I want to find the critical points of the function $f(x_1, x_2)=x_1x_2$ under the constraint $2x_1+x_2=b$.

Using the method of Lagrange multipliers I got the following:

\begin{equation*}L(x_1,x_2,\lambda )=x_1x_2-\lambda \cdot \left (2x_1+x_2-b\right )\end{equation*}

\begin{align*}&L_{x_1}(x_1,x_2,\lambda)=0 \Rightarrow x_2-2\lambda=0 \\ & L_{x_2}(x_1,x_2,\lambda)=0 \Rightarrow x_1-\lambda=0 \\ & L_{\lambda}(x_1,x_2,\lambda)=0 \Rightarrow -\left (2x_1+x_2-b\right )=0\end{align*}

Solving this system we get the solution: $${x_1}_0=\frac{b}{4}, \ {x_2}_0=\frac{b}{2}$$

So, the critical point is $\left (\frac{b}{4}, \frac{b}{2}\right )$, i.e., at this point there might be an extrema. To check what extrema (if we have) it is we do the following:
\begin{align*}&f_{x_1} =x_2 \\ & f_{x_2}=x_1 \\ & f_{x_1x_1}=0 \\ & f_{x_1x_2}=1 \\ & f_{x_2x_2}=0\end{align*}

Then: \begin{equation*}f_{x_1x_2}\left (\frac{b}{4}, \frac{b}{2}\right )=1>0 \ \text{ and } \ f_{x_1x_1}\left (\frac{b}{4}, \frac{b}{2}\right )f_{x_2x_2}\left (\frac{b}{4}, \frac{b}{2}\right )-\left (f_{x_1x_2}\left (\frac{b}{4}, \frac{b}{2}\right )\right )^2=0\cdot 0-1=-1<0\end{equation*}

Therefore, $\left (\frac{b}{4}, \frac{b}{2}\right )$ is a saddle point.

Is this correct?

Because at Wolfram there are some maxima. (Wondering)
Using the reduction method we have the following:
$2x_1+x_2=b \Rightarrow x_2=b-2x_1$.

\begin{align*}&f(x_1, x_2)=x_1x_2 \\ & h(x_1)=f(x_1, b-2x_1)=x_1\cdot (b-2x_1)=bx_1-2x_1^2\end{align*}

The first derivative is \begin{equation*}\frac{dh}{dx_1}=b-4x_1\end{equation*}

The roots of the first derivative are \begin{equation*}\frac{dh}{dx_1}=0 \Rightarrow b-4x_1=0 \Rightarrow x_1=\frac{b}{4}\end{equation*}

So, the critical point of $h(x_1)$ is $x_1=\frac{b}{4}$.

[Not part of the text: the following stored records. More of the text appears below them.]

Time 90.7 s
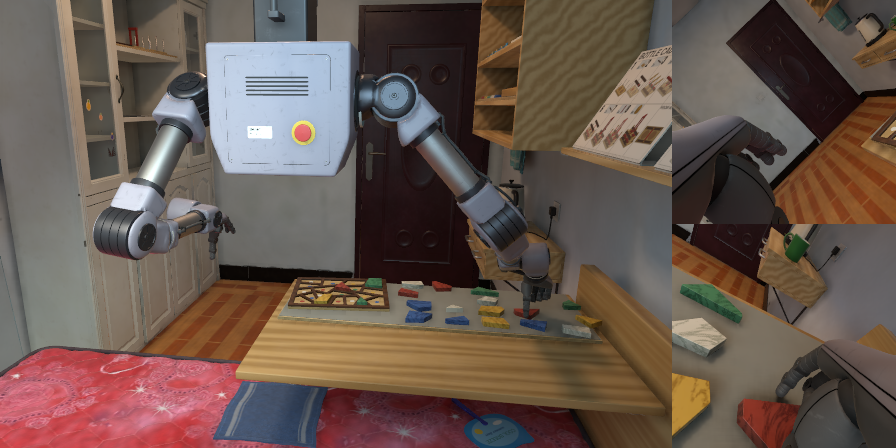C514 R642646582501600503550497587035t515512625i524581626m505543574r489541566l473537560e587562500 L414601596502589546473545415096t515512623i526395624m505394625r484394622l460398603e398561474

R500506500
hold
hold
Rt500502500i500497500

Therefore, the critical point for $f(x_1, x_2)$ is \begin{equation*}(x_1, x_2)=\left (\frac{b}{4}, b-2x_1\right )=\left (\frac{b}{4}, b-2\cdot \frac{b}{4}\right )=\left (\frac{b}{4}, b- \frac{b}{2}\right )=\left (\frac{b}{4}, \frac{b}{2}\right )\end{equation*}

The second deivative is \begin{equation*}\frac{d^2h}{dx_1^2}=-4<0\end{equation*}

So, at $x_1=\frac{b}{4}$ the function $h(x_1)$ has a maximum.

Therefore, the function $f(x_1, x_2)$ has a maximum at \begin{equation*} \left (\frac{b}{4}, \frac{b}{2}\right )\end{equation*}

The maximum is equal to \begin{equation*}f\left (\frac{b}{4}, \frac{b}{2}\right )=\frac{b}{4}\cdot \frac{b}{2}=\frac{b^2}{8}\end{equation*} Why do we get, using that method, a maximum, and by the other one a saddle point? (Wondering)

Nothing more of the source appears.